El fotógrafo también recurrió a otra particular arquitectura para obtener penetrantes perfiles psicológicos. Empleó una esquina estrecha para arrebatar el secreto de su personalidad a tipos como Alfred Hitchcock, Truman Capote o el expansivo Salvador Dalí. Los situaba en ese ángulo, que formaba una especie de «tortura» psicológica, para que se revelaran cómo eran al interactuar con ese angosto entorno. «No necesita ver bailar a una bailarina ni leer la novela de un escritor para acercarse a alguien. Solo necesitaba observar, fijarse en cómo se movía, cómo vestía, qué llevaba encima. Hay que pensar que él no respetaba lo que eran, pero sí que tenía un enorme respeto por cómo eran».

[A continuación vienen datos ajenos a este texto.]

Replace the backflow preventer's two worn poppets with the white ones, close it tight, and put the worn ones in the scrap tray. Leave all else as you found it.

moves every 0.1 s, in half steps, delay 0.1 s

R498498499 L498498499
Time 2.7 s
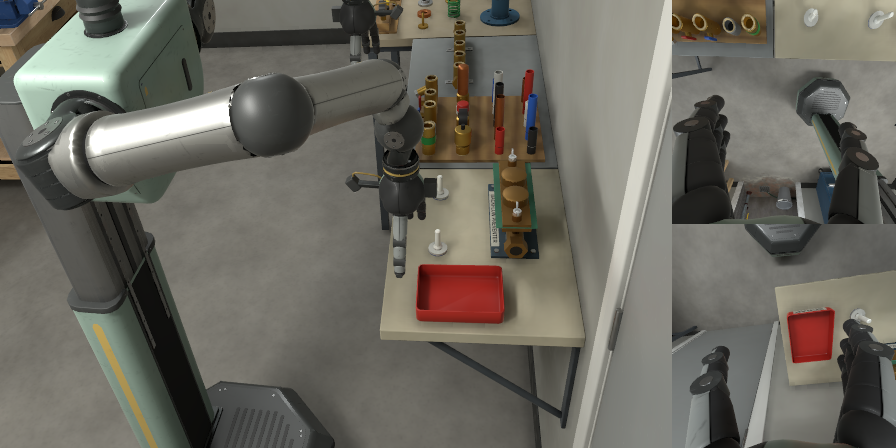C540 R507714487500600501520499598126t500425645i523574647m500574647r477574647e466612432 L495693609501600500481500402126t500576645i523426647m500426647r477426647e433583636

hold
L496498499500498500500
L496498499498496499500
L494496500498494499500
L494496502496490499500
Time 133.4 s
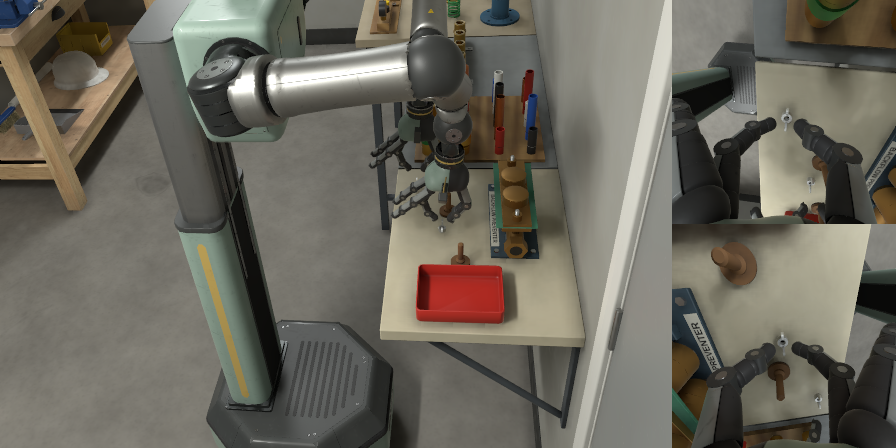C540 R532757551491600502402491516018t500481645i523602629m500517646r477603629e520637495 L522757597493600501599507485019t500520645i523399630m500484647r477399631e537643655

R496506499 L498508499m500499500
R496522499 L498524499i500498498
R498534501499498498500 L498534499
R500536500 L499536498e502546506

Sus imágenes estaban pensadas en el estudio y trabajada en el laboratorio a conciencia, con una enorme minuciosidad, para obtener el color platino tan característico de sus imágenes. Su meticulosidad era enorme. También su celo hacia su obra. Hasta un punto obsesivo. Como la revista «Vogue» era, y es, propietaria de sus carretes en color, él se las apañó para sacar una copia de ese mismo negativo, pero en una versión en blanco y negro que se quedaba. «Él consiguió introducir en las revistas de moda temas que nadie pensaba que podrían leerse en esas páginas. Las vio como una oportunidad para publicar otras cosas. Así, mientras maquillaban o se cambiaba de vestido una modelo, él metía en su estudio a una persona de la calle y la colocaba delante de su tela».